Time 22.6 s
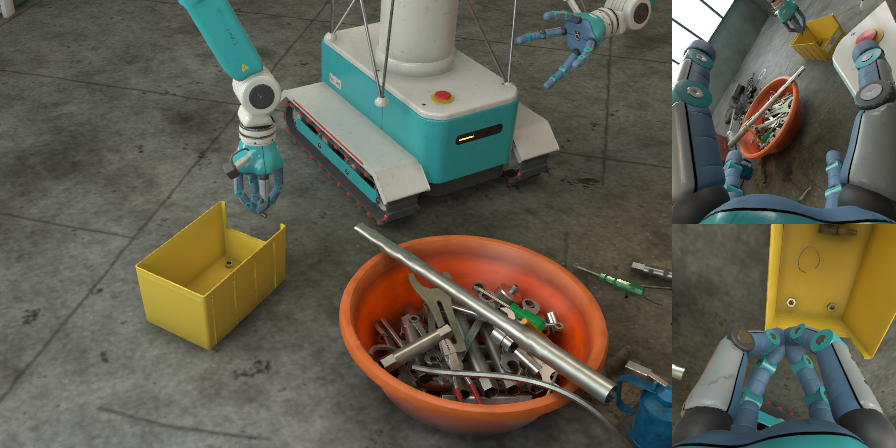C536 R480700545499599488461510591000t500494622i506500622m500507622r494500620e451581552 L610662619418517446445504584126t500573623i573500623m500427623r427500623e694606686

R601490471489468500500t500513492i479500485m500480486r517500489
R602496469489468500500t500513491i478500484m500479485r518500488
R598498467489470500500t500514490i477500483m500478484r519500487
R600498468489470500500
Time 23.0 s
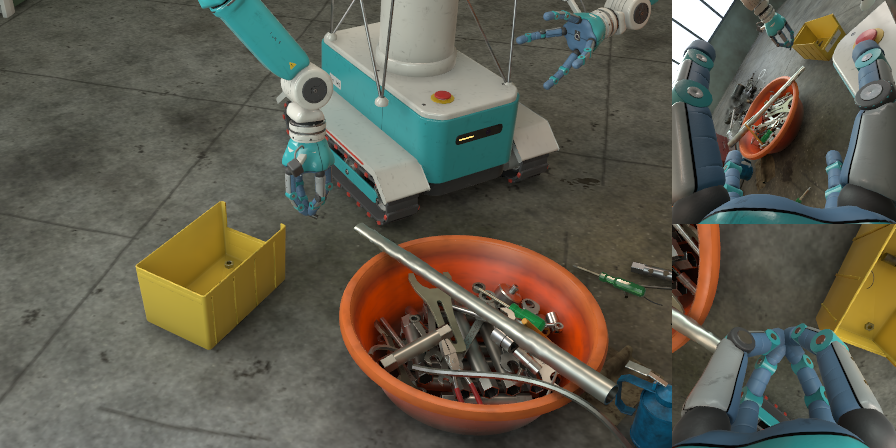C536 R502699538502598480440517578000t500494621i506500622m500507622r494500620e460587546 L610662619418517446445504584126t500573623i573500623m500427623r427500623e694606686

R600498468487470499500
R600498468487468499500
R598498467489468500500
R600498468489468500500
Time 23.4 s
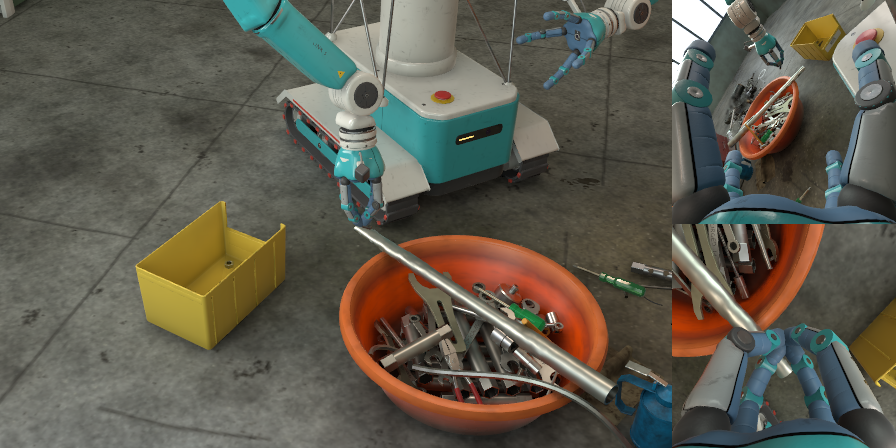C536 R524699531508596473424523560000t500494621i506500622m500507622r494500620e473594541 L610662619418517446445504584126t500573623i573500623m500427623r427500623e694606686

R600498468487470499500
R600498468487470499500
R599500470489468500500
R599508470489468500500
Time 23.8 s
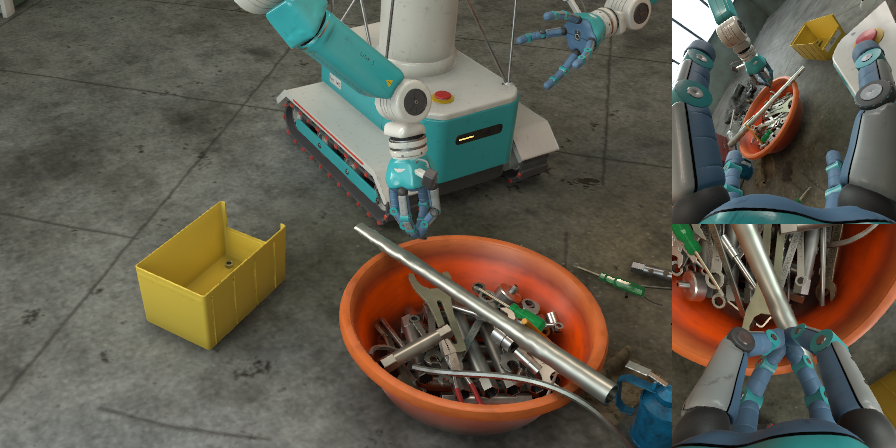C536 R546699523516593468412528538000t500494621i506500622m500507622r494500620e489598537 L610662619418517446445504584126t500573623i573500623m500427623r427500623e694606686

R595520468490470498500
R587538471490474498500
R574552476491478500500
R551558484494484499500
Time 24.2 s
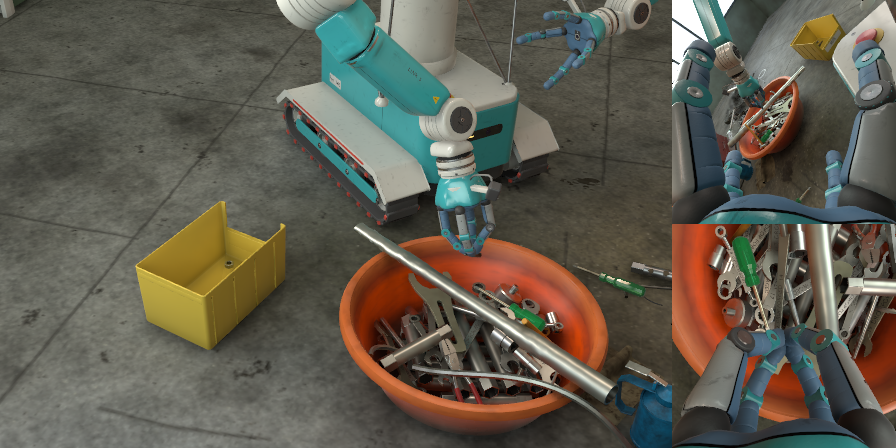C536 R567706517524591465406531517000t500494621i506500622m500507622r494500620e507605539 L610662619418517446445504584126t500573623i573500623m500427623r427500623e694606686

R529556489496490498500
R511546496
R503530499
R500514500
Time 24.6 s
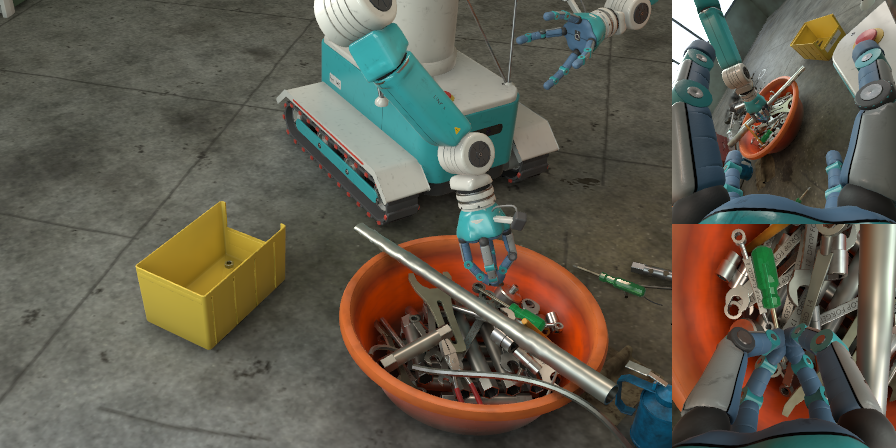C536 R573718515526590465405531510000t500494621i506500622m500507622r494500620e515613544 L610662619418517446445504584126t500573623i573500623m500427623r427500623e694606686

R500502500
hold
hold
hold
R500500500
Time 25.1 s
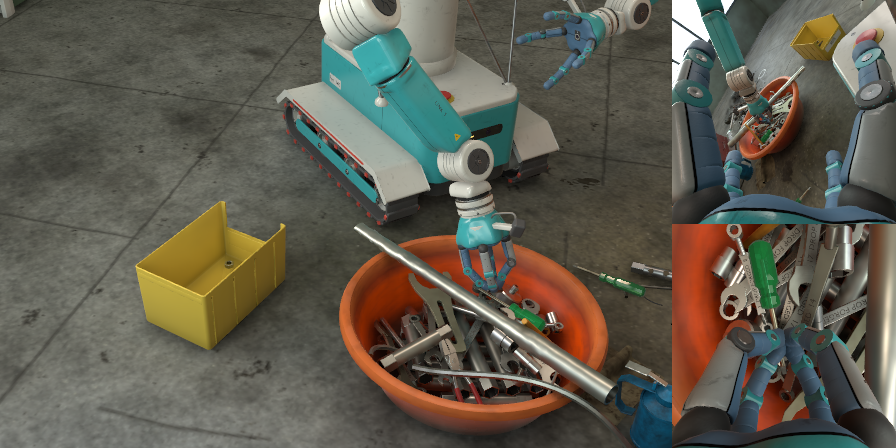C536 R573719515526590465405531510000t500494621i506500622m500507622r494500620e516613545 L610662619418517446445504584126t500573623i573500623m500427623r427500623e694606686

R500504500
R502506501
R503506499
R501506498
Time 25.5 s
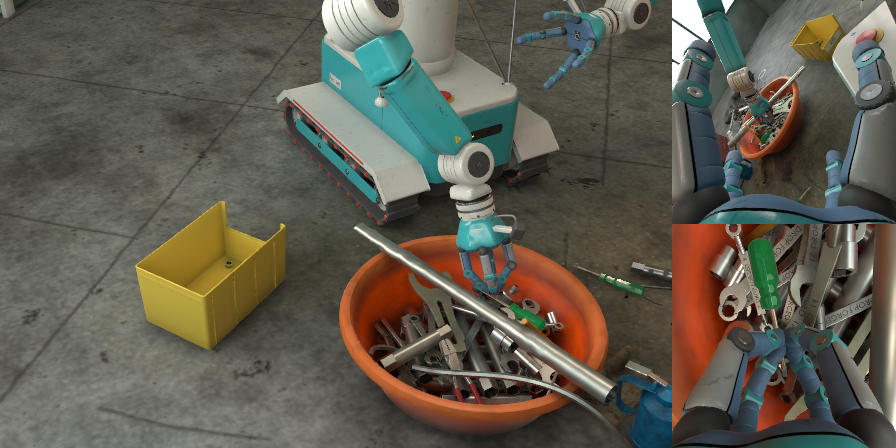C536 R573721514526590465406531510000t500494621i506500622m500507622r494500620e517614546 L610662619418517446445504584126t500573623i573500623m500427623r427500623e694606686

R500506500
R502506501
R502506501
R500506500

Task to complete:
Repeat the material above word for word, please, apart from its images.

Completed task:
Time 22.6 s
C536 R480700545499599488461510591000t500494622i506500622m500507622r494500620e451581552 L610662619418517446445504584126t500573623i573500623m500427623r427500623e694606686

R601490471489468500500t500513492i479500485m500480486r517500489
R602496469489468500500t500513491i478500484m500479485r518500488
R598498467489470500500t500514490i477500483m500478484r519500487
R600498468489470500500
Time 23.0 s
C536 R502699538502598480440517578000t500494621i506500622m500507622r494500620e460587546 L610662619418517446445504584126t500573623i573500623m500427623r427500623e694606686

R600498468487470499500
R600498468487468499500
R598498467489468500500
R600498468489468500500
Time 23.4 s
C536 R524699531508596473424523560000t500494621i506500622m500507622r494500620e473594541 L610662619418517446445504584126t500573623i573500623m500427623r427500623e694606686

R600498468487470499500
R600498468487470499500
R599500470489468500500
R599508470489468500500
Time 23.8 s
C536 R546699523516593468412528538000t500494621i506500622m500507622r494500620e489598537 L610662619418517446445504584126t500573623i573500623m500427623r427500623e694606686

R595520468490470498500
R587538471490474498500
R574552476491478500500
R551558484494484499500
Time 24.2 s
C536 R567706517524591465406531517000t500494621i506500622m500507622r494500620e507605539 L610662619418517446445504584126t500573623i573500623m500427623r427500623e694606686

R529556489496490498500
R511546496
R503530499
R500514500
Time 24.6 s
C536 R573718515526590465405531510000t500494621i506500622m500507622r494500620e515613544 L610662619418517446445504584126t500573623i573500623m500427623r427500623e694606686

R500502500
hold
hold
hold
R500500500
Time 25.1 s
C536 R573719515526590465405531510000t500494621i506500622m500507622r494500620e516613545 L610662619418517446445504584126t500573623i573500623m500427623r427500623e694606686

R500504500
R502506501
R503506499
R501506498
Time 25.5 s
C536 R573721514526590465406531510000t500494621i506500622m500507622r494500620e517614546 L610662619418517446445504584126t500573623i573500623m500427623r427500623e694606686

R500506500
R502506501
R502506501
R500506500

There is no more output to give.